Once the Duke’s alleged cause of death was known, international civil society, including academia, protested with increasing vehemence. The adoption of old age as a cause of death would bring immeasurable damage, not only because of intrinsic ageism. No one dies from childhood, adolescence or young adulthood.

Aging is a stage of life that, yes, increases the risk of chronic diseases, which does not mean dying of “old age”. In the long run, suppose ten years from now we would look back and be in the dark. What would the fastest growing segment of the world’s population be dying of: old age? Like this? How could we prevent diseases, diagnose them and treat them properly? We would fall into reckless fatalism. If old age is the reason why old people die, there is nothing to be done, there is no way to stop time.

A basic rule in public health is that what is not measured remains invisible. And what is invisible remains ignored. Worse in this case. Deaths can be ignored, but they are rarely invisible: they would be being made invisible.

It was above all lay civil society organizations that raised their voices. And more than in any other country, in ours – perhaps because we are so traumatized by the way we were treated during the pandemic.

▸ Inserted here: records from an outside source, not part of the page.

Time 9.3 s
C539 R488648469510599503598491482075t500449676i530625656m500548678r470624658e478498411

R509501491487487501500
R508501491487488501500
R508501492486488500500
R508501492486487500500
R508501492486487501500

We represent 3% of the world’s population and yet we have had 11% of Covid deaths, most of them among people over 60. It is estimated that two thirds of the total due to government negligence, the absence or delay in adopting public policies, delays in purchasing vaccines and corruption. In Rio de Janeiro, for example, seven field hospitals were built, only one of them worked for two months, with millions of reais spent without any transparency, no one held accountable.

We shouted so much, we mobilized so much, so many lives, articles, interviews and, in the end, we achieved what seemed impossible to us. In the last minute of the second half, two weeks from January 1, the WHO reversed the decision and removed the old age code from the CID. Much celebrated victory.

And suddenly, it feels like we’re back to square one. It has just been publicized that the royal physician gave old age as his highness’ cause of death. Will we need to mobilize again, with the same intensity? After all, if a supposedly competent doctor does it, let alone his colleagues around the world who are not so well trained, especially when it comes to aging.